UNTIL the great cyclamate furor bubbled over this fall, few Americans paid much heed to the minute lettering on their cakes and candy bars, diet drinks and instant dinners. Even a magnifying glass was little help in explaining those obscure polysyllables: propylene glycol, calcium silicate, butylated hydroxyanisole, sorbitan monostearate, methylparaben. Today, the portmanteau word for such substances is "additives"which translates into myriad chemicals that have made even bread a laboratory product and the cheese spread to put on it a test-tube concoction.
For many reasons, laboratory technicians and manufacturers have had to infuse foods with an infinite variety of chemicals. Two vital questions now nag both consumers and pure-food authorities: 1) Are these additives necessary or even desirable? and 2) Are they safe? In virtually no case is a simple declarative answer possible.

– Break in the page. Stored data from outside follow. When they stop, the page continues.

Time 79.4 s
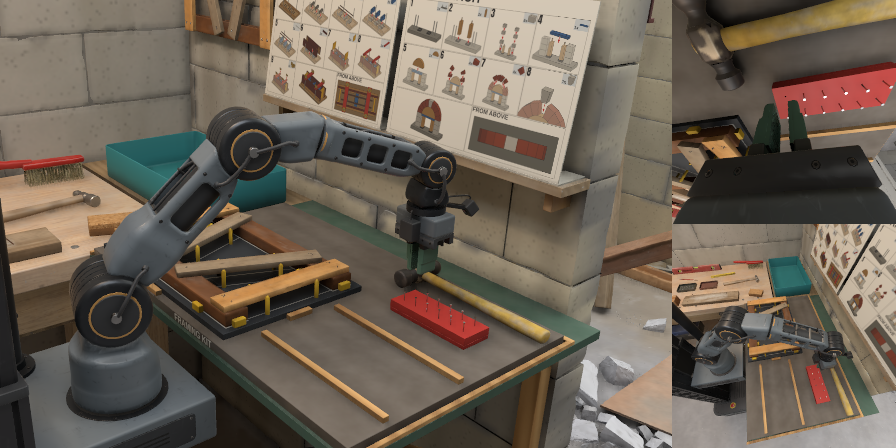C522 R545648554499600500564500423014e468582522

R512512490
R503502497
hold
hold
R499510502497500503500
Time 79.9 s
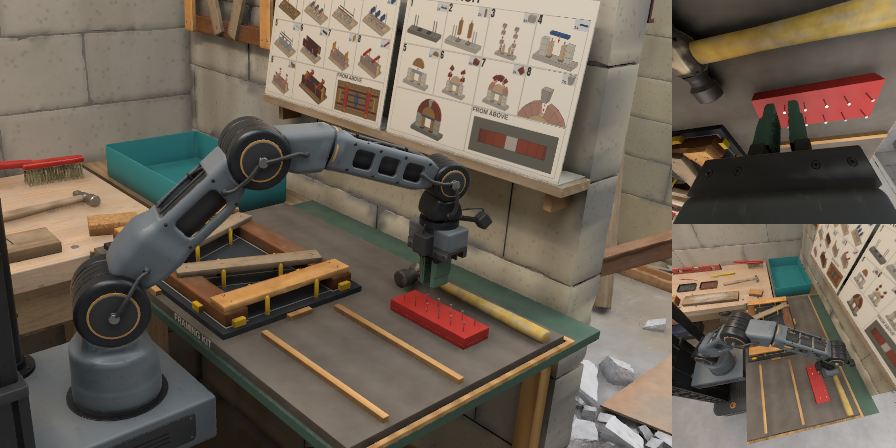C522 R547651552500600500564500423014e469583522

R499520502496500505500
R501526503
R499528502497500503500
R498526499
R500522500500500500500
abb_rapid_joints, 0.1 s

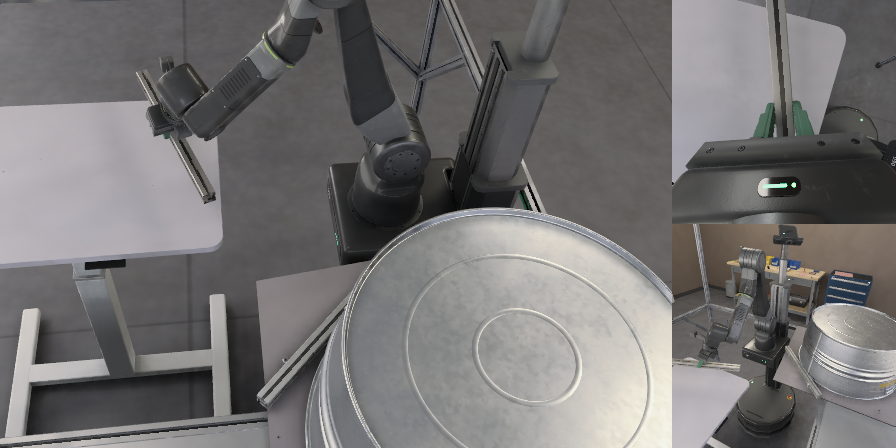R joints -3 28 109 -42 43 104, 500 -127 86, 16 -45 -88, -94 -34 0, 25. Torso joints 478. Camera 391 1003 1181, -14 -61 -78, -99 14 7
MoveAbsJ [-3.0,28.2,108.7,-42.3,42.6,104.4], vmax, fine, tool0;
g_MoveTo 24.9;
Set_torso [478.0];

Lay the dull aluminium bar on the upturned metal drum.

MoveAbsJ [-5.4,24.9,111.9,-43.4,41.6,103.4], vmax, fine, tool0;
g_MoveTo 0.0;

The additive explosion was triggered by three unrelated developments. First came the growth of a food-processing and -packaging industry that involved shipping foodstuffs thousands of miles and storing them for months. That was followed by a growing demand for health-promoting, and especially nonfattening foods. Then came the popularity of prefabricated, quick-service dishes and meals such as TV dinners. In assembling their products, manufacturers and processors have relied in some cases on nature's chemicals; in others, they have synthesized a chemically identical version of a natural product; in yet others, they have turned to new products unknown in nature. As a consequence, Americans are ingesting, willy-nilly, ever greater quantities of additives, perhaps as much as 3 lbs. annually (depending on how additives are defined) for an adult who eats the average of 1,400 lbs. of food a year.
Taste for Salt. By far the most ancient and frequently used of all food additives, of course, is sodium chloride (NaCl), or "common salt," which is essential to animal life. Grazing animals and fish extract it from the plants they eat. So peoples who live largely by hunting and fishing get all their bodies' salt requirements with no special effort.
However, salt can also be an agent of disease and death. A single quarter-pound dose might kill a man. Even the healthy person's normal intake of about one-third ounce a day is harmful to patients with certain types of high blood pressure or heart or kidney disease for whom doctors prescribe "salt-free" (actually, low-salt) diets. Some physicians fear that the inclusion of salt in such products as baby foods may lead to an excessive taste for salt and perhaps disease later in life. One manufacturer replies that every baby must have some salt, and that the concentration in its infant foods is only half that in canned foods for adults.